On the Trail of Socrates

As the director of student research in human genetics, Laura Hercher MS ’01 often finds herself pondering ethical issues that echo ancient moral inquiries.

Laura Hercher MS ’01 (human genetics)

A best-selling book, a Hollywood takedown, and some dogged journalism have peeled away the veneer obscuring the long-term effect of head injuries for athletes—from grade schoolers to the pros, and football players in particular.
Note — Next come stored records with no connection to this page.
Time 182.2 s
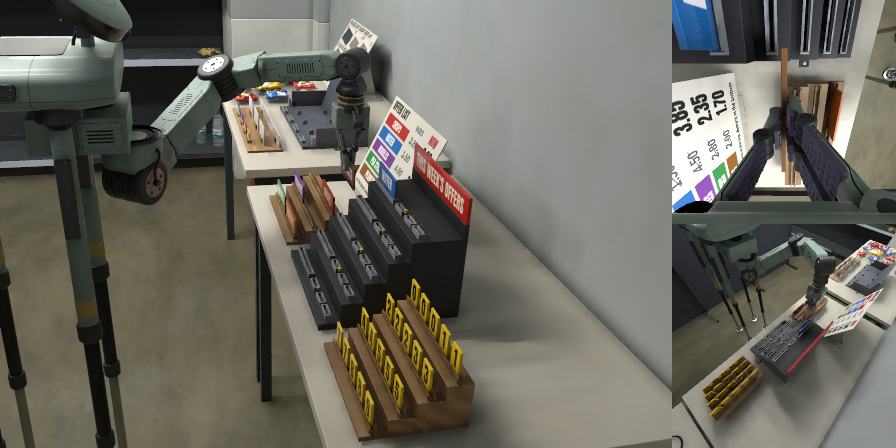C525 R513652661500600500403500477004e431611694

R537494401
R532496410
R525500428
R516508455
It’s a conversation that has placed the Joan H. Marks Graduate Program of Human Genetics—and its director of student research, Laura Hercher MS ’01—at the intersection where advances in medical science and genetic engineering run headlong into moral inquiries that date to the time of Socrates.

Hercher and her students entered the fray in the wake of a report identifying apolipoprotein E epsilon 4 (APOE e4), a known risk factor for late-onset Alzheimer’s disease, as a genetic marker for the risk of a slower physical and cognitive recovery after traumatic brain injury.

“Genotype alone should never be a reason to dictate who can and cannot play.”

The new APOE e4 findings prompted a team of Sarah Lawrence researchers, led by Hercher, to launch their own study. The team sought to gauge the level of interest among athletes in a test that could reveal the presence of a gene that might suggest they were at greater risk following a head injury. Such a finding, of course, could lead doctors or coaches to think twice about allowing them to return to play. Nearly 75 percent of the 845 NCAA athletes responding to the Sarah Lawrence inquiry said they were “possibly interested” or “very interested” in the genetic testing. The outcome, Hercher says, helps debunk a stereotype that young adults have little interest in scientific inquiry.

“Who says teens don’t care?” Hercher asks. “They were very open to learning. The message we got from our study is that they wanted the information and felt that it was useful for them.”

In addition to research methods, Hercher teaches the principles of medical and genetic ethics, integral courses for students enrolled in what was the first graduate school program in the United States devoted solely to human genetics.

Another outcome generated by the survey—over 90 percent of participants said they were not averse to being tested for APOE e4 as a “condition of participation” in competitive sports—indicates college athletic departments have great leverage over their students, should they choose to join the Sarah Lawrence researchers at the crossroads where ethics meets scientific breakthrough. Hercher, in fact, believes the day when sports-induced traumatic injuries force sports programs to mandate genetic testing for athletes could be imminent.

“Genes can be a part of the picture. The question is who should make the decision.”

“I think colleges are going to look at ways to mitigate the risk” of traumatic brain injuries, she says. “They are under a lot of pressure to do something to address the issue in high-contact sports.” Hercher, who advocates “giving people good information and letting them make their own decisions,” suggests schools proceed with caution.

“Genotype alone should never be a reason to dictate who can and cannot play,” she says. “Genes can be a part of the picture. The question is who should make the decision.”

With the APOE e4 outcomes complete, the next Hercher-led research team will return to athletes, seeking input on stakeholders’ interest in a test to identify genes linked to cardiac abnormalities. But before the cardiac study gets fully under way, another event, one of monumental significance, sits atop the Hercher agenda: She recently co-authored a policy statement, published in the American Journal of Human Genetics, for the American Society of Human Genetics. The statement advocates for transparency and oversight as advances in research hurtle toward what genetic scientists and counselors say is the inevitable development of human embryos in a lab.